Correlations in optically-controlled quantum emitters

TL;DR

This paper investigates how external laser excitation influences quantum and classical correlations in individual quantum emitters, revealing conditions where quantum correlations surpass classical ones and emphasizing the importance of proper entanglement measures.

Contribution

It analytically demonstrates that quantum discord can exceed classical correlations in quantum emitters, challenging previous assumptions, and explores how laser control can optimize quantum correlations.

Findings

Quantum discord can be greater than classical correlations during evolution.

External laser fields can enhance quantum correlations.

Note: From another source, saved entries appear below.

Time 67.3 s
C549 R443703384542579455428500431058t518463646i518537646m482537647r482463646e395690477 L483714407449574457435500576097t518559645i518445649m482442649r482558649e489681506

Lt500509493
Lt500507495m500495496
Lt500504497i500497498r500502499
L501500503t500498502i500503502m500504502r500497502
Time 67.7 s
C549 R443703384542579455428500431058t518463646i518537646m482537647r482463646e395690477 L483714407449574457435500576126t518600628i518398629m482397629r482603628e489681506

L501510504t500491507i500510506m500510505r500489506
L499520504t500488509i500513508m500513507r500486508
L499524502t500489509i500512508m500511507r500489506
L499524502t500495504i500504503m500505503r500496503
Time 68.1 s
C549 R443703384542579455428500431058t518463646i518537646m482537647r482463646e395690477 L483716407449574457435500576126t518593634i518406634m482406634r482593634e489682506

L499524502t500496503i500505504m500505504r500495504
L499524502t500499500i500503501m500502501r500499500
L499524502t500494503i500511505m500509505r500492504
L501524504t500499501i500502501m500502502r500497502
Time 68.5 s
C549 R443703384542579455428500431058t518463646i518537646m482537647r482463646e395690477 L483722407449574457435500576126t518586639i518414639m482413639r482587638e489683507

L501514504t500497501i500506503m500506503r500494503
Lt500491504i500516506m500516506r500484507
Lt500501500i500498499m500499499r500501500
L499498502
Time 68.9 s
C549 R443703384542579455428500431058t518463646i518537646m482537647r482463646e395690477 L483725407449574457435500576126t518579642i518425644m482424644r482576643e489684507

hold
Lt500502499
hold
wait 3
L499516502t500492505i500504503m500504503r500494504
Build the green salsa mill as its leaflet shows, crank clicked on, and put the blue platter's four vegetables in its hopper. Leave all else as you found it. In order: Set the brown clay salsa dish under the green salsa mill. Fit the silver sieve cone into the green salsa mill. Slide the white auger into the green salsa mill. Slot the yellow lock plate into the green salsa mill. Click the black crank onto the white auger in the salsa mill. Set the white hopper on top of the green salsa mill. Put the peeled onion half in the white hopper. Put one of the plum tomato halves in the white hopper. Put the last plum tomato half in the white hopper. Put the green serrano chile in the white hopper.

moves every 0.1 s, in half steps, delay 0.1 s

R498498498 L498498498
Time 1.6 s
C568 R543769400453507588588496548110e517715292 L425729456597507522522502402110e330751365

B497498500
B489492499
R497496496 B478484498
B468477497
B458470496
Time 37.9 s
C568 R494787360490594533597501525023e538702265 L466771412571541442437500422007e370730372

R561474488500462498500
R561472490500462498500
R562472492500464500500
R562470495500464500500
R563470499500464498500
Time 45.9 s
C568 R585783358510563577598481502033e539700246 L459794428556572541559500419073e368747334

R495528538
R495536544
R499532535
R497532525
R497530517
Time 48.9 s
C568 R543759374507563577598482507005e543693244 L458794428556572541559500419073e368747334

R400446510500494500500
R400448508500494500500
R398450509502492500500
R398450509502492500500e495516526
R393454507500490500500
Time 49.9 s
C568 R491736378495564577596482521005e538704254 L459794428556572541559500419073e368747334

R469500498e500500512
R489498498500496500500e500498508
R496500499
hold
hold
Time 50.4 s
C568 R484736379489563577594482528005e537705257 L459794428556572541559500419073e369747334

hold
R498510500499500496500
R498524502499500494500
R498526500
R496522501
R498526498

Proper entanglement measures are crucial for accurate analysis.

Abstract

We address the problem of optically controlling and quantifying the dissipative dynamics of quantum and classical correlations in a set-up of individual quantum emitters under external laser excitation. We show that both types of correlations, the former measured by the quantum discord, are present in the system's evolution even though the emitters may exhibit an early stage disentanglement. In the absence of external laser pumping,we demonstrate analytically, for a set of suitable initial states, that there is an entropy bound for which quantum discord and entanglement of the emitters are always greater than classical correlations, thus disproving an early conjecture that classical correlations are greater than quantum correlations. Furthermore, we show that quantum correlations can also be greater than classical correlations when the system is driven by a laser field. For scenarios where the emitters' quantum correlations are below their classical counterparts, an optimization of the evolution of the quantum correlations can be carried out by appropriately tailoring the amplitude of the laser field and the emitters' dipole-dipole interaction. We stress the importance of using the entanglement of formation, rather than the concurrence, as the entanglement measure, since the latter can grow beyond the total correlations and thus give incorrect results on the actual system's degree of entanglement.